Lessons from Nathan

In II Samuel 12 Nathan the prophet confronts King David with his sins. How did Nathan rebuke the King of Israel?

  • Sent by God: God will not appear to us, but He does "talk" to us through His word. He will not give us a specific name, but He urges us to be aware of sinful behavior of our brothers and sisters (Galatians 6:1).
  • Told a story: Like Jesus used parables, Nathan told a story to help David see wrong. It is not wise to hit someone over the head with their sin. Nathan told the story of injustice he knew David would recognize. Jesus used stories and questions with the Pharisees to make His point (Luke 18).
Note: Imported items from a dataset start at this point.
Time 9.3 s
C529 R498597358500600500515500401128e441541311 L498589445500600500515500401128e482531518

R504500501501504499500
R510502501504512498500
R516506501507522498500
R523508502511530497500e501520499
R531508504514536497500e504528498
Then Nathan …
  • Called out the sin: He did not apologize or try to sugar-coat it yet spoke the truth according to God's word. Nathan did not say, "I think …," or give his opinion. The only truth we should be concerned with is God's (Psalms 119:160).
  • Pointed out God's blessings: Nathan reminded David of all the blessings God have bestowed on the King. God loves all, has mercy on all, and shows justice to all. His gifts are not reserved for a select few. Before we can appreciate God's forgiveness, we need to recognize His blessings (Philippians 4:19).
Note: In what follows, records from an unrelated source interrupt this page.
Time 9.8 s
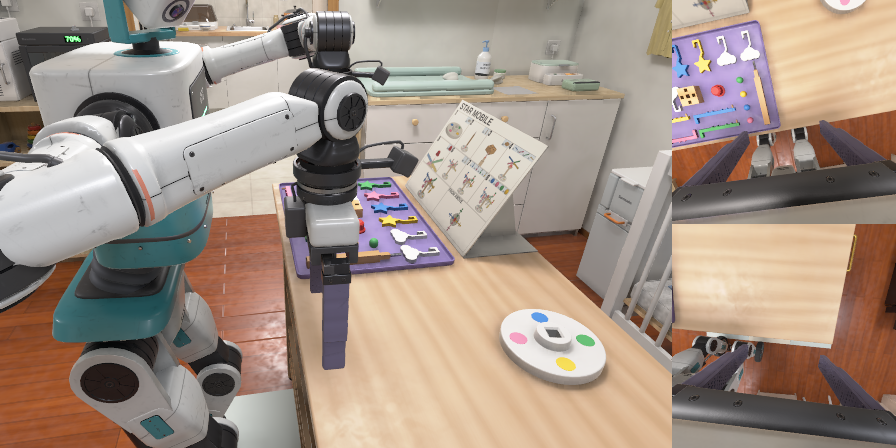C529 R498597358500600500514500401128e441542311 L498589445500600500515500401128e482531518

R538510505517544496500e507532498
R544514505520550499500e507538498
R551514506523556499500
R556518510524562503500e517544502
  • Offered reassurance of God's forgiveness: We don't have to doubt God's total and everlasting forgiveness (I John 1:9) however …
  • Warned of sin's consequences: David would still suffer consequences that sin brings. Some consequences are immediate and short-lived while others can be life-long and life-altering. Once we have confessed and received God's forgiveness, we should find good in our consequences. Nathan did not minimize the results of David's sin. (Galatians 6:7).
  • Nathan left: After David repented Nathan did not "hang around" to take joy in David's suffering or remind him of his poor choices (Psalms 51:10).

God instructs us to, "reprove and rebuke," (II Timothy 4:2). It is not something we enjoy and may even run from because of our discomfort. However, a precious soul is involved, and it is our responsibility. But how? Look to Nathan and how he rebuked David the King (II Samuel 14).